PageRank is iterative (at each step each vertex emits a share of it's current page rank to it's neighbors, then the reduce function collects page rank sent to each vertex). This results in a loop where RDD's are recycled and updated (RDD's are read-only, so it actually creates a new RDD). In principle, one should be able to use RDD.cache().
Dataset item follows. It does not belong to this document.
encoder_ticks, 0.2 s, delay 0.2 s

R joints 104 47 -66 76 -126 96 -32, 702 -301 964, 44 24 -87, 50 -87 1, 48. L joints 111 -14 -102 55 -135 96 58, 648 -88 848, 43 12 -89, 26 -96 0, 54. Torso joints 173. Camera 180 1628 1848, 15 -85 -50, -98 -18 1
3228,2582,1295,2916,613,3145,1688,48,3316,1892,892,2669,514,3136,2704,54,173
The problem that I have is that it appears that in my loop, even with the .cache() the RDD is re-computed at each iteration in the loop. I know the RDD fits in memory (because the input file I'm using is very small, the RDD only has 8 elements). My code is below:

from pyspark import SparkContext, SparkConf
import sys

def my_map(line):
    #The structure of line is (vertex, ([list of outgoing edges], current_PageRank))
    out_edges = line[1][0]
    current_PageRank = line[1][1]
    e = len(out_edges)
    if e > 0:
            return_list = []
            for f in out_edges:
                    return_list.append( (f, current_PageRank/float(e)) )
            return return_list



conf = SparkConf().setAppName("PageRank")
sc = SparkContext(conf=conf)
fileName = sys.argv[1]

# lines is an RDD (list) where each element of the RDD is a string (one   line of the text file).
lines = sc.textFile(fileName)

# edge_list is an RDD where each element is the list of integers from a line of the text file.
# edge_list is cached because we will refer to it numerous times throughout the computation.
# Each element of edge_list is of the form (vertex, [out neighbors]), so (int, list).
edge_list = lines.map(lambda line: (int(line.split()[0]), [int(x) for x in line.split()[1:]]) ).cache()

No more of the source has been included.